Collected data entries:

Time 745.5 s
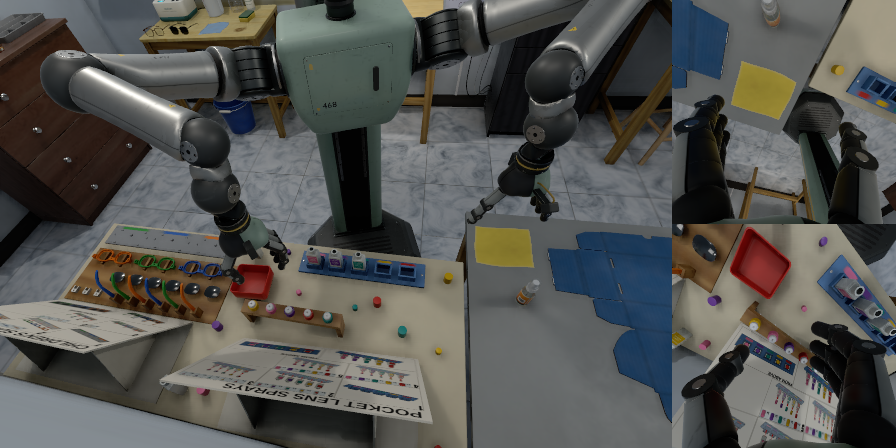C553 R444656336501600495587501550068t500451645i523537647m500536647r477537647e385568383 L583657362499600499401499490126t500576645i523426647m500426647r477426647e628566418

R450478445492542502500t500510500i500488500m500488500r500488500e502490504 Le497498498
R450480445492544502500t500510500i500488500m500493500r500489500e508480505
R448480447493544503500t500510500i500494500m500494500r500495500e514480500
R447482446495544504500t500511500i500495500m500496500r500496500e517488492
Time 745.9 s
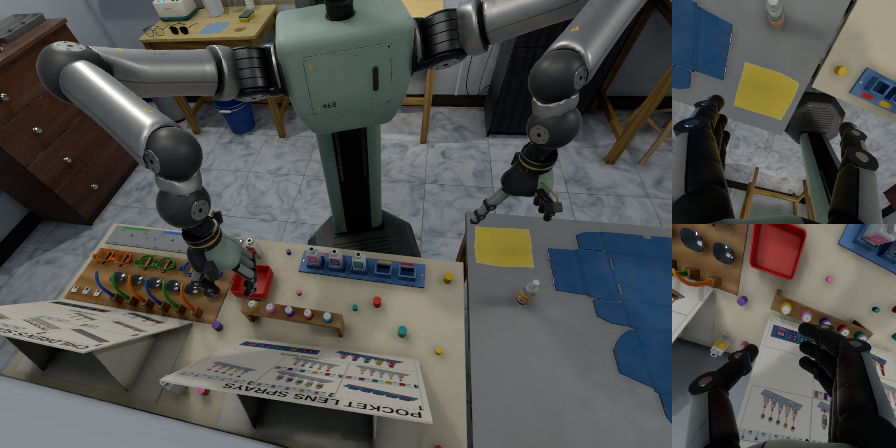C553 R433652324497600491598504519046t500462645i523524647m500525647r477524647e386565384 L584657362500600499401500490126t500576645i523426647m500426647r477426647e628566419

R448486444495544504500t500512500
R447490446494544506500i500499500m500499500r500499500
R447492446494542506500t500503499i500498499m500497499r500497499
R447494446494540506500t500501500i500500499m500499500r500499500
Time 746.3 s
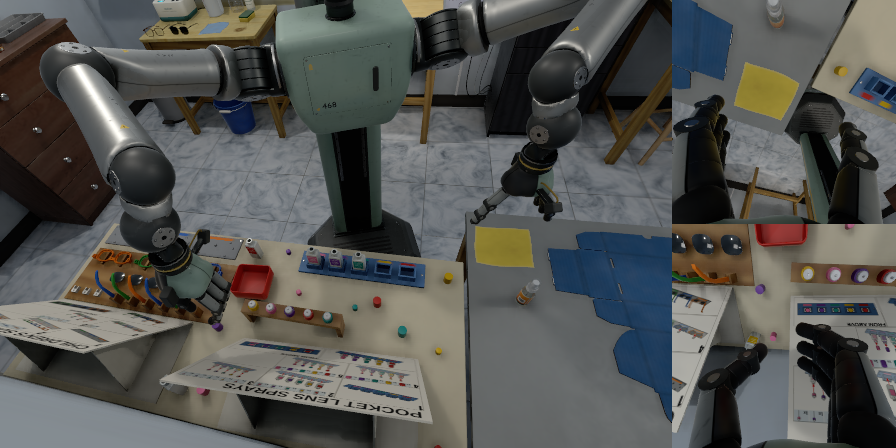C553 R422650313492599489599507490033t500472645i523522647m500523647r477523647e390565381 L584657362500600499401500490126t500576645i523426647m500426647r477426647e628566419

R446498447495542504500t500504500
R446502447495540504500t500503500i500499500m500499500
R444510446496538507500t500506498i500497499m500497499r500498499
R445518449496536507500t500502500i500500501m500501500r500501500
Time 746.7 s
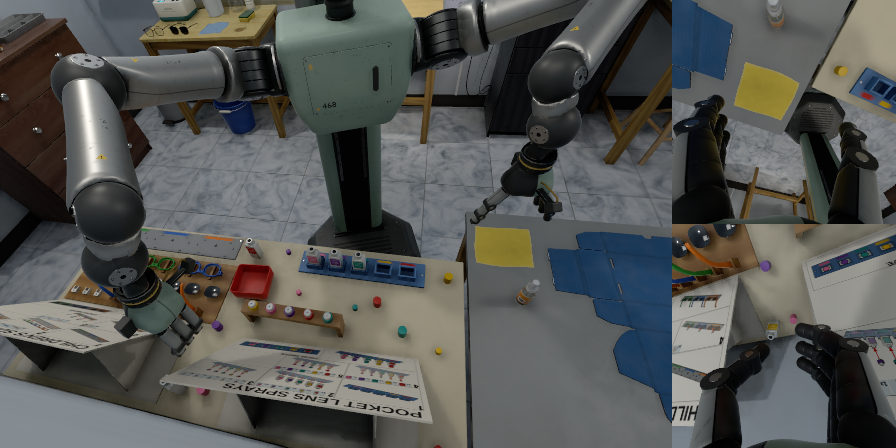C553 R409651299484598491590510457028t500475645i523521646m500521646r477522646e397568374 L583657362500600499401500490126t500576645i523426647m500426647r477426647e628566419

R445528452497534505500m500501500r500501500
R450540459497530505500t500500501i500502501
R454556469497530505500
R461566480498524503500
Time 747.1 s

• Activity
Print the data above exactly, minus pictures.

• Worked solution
Time 745.5 s
C553 R444656336501600495587501550068t500451645i523537647m500536647r477537647e385568383 L583657362499600499401499490126t500576645i523426647m500426647r477426647e628566418

R450478445492542502500t500510500i500488500m500488500r500488500e502490504 Le497498498
R450480445492544502500t500510500i500488500m500493500r500489500e508480505
R448480447493544503500t500510500i500494500m500494500r500495500e514480500
R447482446495544504500t500511500i500495500m500496500r500496500e517488492
Time 745.9 s
C553 R433652324497600491598504519046t500462645i523524647m500525647r477524647e386565384 L584657362500600499401500490126t500576645i523426647m500426647r477426647e628566419

R448486444495544504500t500512500
R447490446494544506500i500499500m500499500r500499500
R447492446494542506500t500503499i500498499m500497499r500497499
R447494446494540506500t500501500i500500499m500499500r500499500
Time 746.3 s
C553 R422650313492599489599507490033t500472645i523522647m500523647r477523647e390565381 L584657362500600499401500490126t500576645i523426647m500426647r477426647e628566419

R446498447495542504500t500504500
R446502447495540504500t500503500i500499500m500499500
R444510446496538507500t500506498i500497499m500497499r500498499
R445518449496536507500t500502500i500500501m500501500r500501500
Time 746.7 s
C553 R409651299484598491590510457028t500475645i523521646m500521646r477522646e397568374 L583657362500600499401500490126t500576645i523426647m500426647r477426647e628566419

R445528452497534505500m500501500r500501500
R450540459497530505500t500500501i500502501
R454556469497530505500
R461566480498524503500
Time 747.1 s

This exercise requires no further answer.